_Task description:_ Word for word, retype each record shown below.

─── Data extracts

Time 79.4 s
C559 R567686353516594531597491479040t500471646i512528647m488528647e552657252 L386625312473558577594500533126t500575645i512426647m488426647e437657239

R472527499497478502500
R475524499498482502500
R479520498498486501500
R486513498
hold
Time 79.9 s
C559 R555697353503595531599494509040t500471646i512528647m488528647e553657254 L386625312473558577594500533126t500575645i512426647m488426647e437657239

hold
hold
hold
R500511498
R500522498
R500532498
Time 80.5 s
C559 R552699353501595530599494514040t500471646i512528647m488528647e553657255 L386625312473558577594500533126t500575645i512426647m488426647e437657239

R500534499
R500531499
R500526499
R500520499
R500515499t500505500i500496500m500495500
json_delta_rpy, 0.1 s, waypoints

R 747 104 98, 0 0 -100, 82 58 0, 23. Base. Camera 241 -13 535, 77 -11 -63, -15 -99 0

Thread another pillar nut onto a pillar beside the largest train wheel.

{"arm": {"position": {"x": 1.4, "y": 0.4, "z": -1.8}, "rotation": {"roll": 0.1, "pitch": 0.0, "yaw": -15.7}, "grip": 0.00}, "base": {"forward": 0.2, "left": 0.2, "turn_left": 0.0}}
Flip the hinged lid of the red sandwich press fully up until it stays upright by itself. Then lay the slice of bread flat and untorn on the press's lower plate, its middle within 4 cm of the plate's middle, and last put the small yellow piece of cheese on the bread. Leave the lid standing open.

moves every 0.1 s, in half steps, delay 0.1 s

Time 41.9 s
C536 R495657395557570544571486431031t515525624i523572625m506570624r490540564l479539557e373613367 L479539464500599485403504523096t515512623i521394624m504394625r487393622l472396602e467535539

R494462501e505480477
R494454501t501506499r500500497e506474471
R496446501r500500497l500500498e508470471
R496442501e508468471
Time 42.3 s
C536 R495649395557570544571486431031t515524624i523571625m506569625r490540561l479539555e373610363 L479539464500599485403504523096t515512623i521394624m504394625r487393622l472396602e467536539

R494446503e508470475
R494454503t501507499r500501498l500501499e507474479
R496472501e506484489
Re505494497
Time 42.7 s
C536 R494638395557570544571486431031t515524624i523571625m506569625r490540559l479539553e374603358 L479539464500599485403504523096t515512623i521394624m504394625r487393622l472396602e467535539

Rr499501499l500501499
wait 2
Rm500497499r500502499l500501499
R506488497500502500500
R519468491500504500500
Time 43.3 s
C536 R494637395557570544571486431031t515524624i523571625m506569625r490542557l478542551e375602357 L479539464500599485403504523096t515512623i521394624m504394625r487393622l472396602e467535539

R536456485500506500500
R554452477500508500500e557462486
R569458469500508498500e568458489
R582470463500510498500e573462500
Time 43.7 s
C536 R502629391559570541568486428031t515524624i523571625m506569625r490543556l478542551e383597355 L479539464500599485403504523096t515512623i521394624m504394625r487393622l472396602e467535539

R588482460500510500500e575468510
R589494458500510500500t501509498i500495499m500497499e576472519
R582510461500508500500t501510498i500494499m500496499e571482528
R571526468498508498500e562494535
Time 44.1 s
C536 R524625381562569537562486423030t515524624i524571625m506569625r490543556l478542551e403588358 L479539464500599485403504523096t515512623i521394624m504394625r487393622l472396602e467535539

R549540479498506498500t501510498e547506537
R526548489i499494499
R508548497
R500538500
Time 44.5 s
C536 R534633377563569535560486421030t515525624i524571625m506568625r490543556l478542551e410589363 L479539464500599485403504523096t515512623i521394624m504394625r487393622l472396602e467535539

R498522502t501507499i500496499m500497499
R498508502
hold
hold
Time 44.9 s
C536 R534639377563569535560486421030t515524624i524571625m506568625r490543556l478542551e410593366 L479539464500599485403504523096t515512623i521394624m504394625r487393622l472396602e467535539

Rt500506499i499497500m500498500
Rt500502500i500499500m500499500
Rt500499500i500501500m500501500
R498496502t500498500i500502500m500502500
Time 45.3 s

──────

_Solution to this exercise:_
Time 79.4 s
C559 R567686353516594531597491479040t500471646i512528647m488528647e552657252 L386625312473558577594500533126t500575645i512426647m488426647e437657239

R472527499497478502500
R475524499498482502500
R479520498498486501500
R486513498
hold
Time 79.9 s
C559 R555697353503595531599494509040t500471646i512528647m488528647e553657254 L386625312473558577594500533126t500575645i512426647m488426647e437657239

hold
hold
hold
R500511498
R500522498
R500532498
Time 80.5 s
C559 R552699353501595530599494514040t500471646i512528647m488528647e553657255 L386625312473558577594500533126t500575645i512426647m488426647e437657239

R500534499
R500531499
R500526499
R500520499
R500515499t500505500i500496500m500495500
json_delta_rpy, 0.1 s, waypoints

R 747 104 98, 0 0 -100, 82 58 0, 23. Base. Camera 241 -13 535, 77 -11 -63, -15 -99 0

Thread another pillar nut onto a pillar beside the largest train wheel.

{"arm": {"position": {"x": 1.4, "y": 0.4, "z": -1.8}, "rotation": {"roll": 0.1, "pitch": 0.0, "yaw": -15.7}, "grip": 0.00}, "base": {"forward": 0.2, "left": 0.2, "turn_left": 0.0}}
Flip the hinged lid of the red sandwich press fully up until it stays upright by itself. Then lay the slice of bread flat and untorn on the press's lower plate, its middle within 4 cm of the plate's middle, and last put the small yellow piece of cheese on the bread. Leave the lid standing open.

moves every 0.1 s, in half steps, delay 0.1 s

Time 41.9 s
C536 R495657395557570544571486431031t515525624i523572625m506570624r490540564l479539557e373613367 L479539464500599485403504523096t515512623i521394624m504394625r487393622l472396602e467535539

R494462501e505480477
R494454501t501506499r500500497e506474471
R496446501r500500497l500500498e508470471
R496442501e508468471
Time 42.3 s
C536 R495649395557570544571486431031t515524624i523571625m506569625r490540561l479539555e373610363 L479539464500599485403504523096t515512623i521394624m504394625r487393622l472396602e467536539

R494446503e508470475
R494454503t501507499r500501498l500501499e507474479
R496472501e506484489
Re505494497
Time 42.7 s
C536 R494638395557570544571486431031t515524624i523571625m506569625r490540559l479539553e374603358 L479539464500599485403504523096t515512623i521394624m504394625r487393622l472396602e467535539

Rr499501499l500501499
wait 2
Rm500497499r500502499l500501499
R506488497500502500500
R519468491500504500500
Time 43.3 s
C536 R494637395557570544571486431031t515524624i523571625m506569625r490542557l478542551e375602357 L479539464500599485403504523096t515512623i521394624m504394625r487393622l472396602e467535539

R536456485500506500500
R554452477500508500500e557462486
R569458469500508498500e568458489
R582470463500510498500e573462500
Time 43.7 s
C536 R502629391559570541568486428031t515524624i523571625m506569625r490543556l478542551e383597355 L479539464500599485403504523096t515512623i521394624m504394625r487393622l472396602e467535539

R588482460500510500500e575468510
R589494458500510500500t501509498i500495499m500497499e576472519
R582510461500508500500t501510498i500494499m500496499e571482528
R571526468498508498500e562494535
Time 44.1 s
C536 R524625381562569537562486423030t515524624i524571625m506569625r490543556l478542551e403588358 L479539464500599485403504523096t515512623i521394624m504394625r487393622l472396602e467535539

R549540479498506498500t501510498e547506537
R526548489i499494499
R508548497
R500538500
Time 44.5 s
C536 R534633377563569535560486421030t515525624i524571625m506568625r490543556l478542551e410589363 L479539464500599485403504523096t515512623i521394624m504394625r487393622l472396602e467535539

R498522502t501507499i500496499m500497499
R498508502
hold
hold
Time 44.9 s
C536 R534639377563569535560486421030t515524624i524571625m506568625r490543556l478542551e410593366 L479539464500599485403504523096t515512623i521394624m504394625r487393622l472396602e467535539

Rt500506499i499497500m500498500
Rt500502500i500499500m500499500
Rt500499500i500501500m500501500
R498496502t500498500i500502500m500502500
Time 45.3 s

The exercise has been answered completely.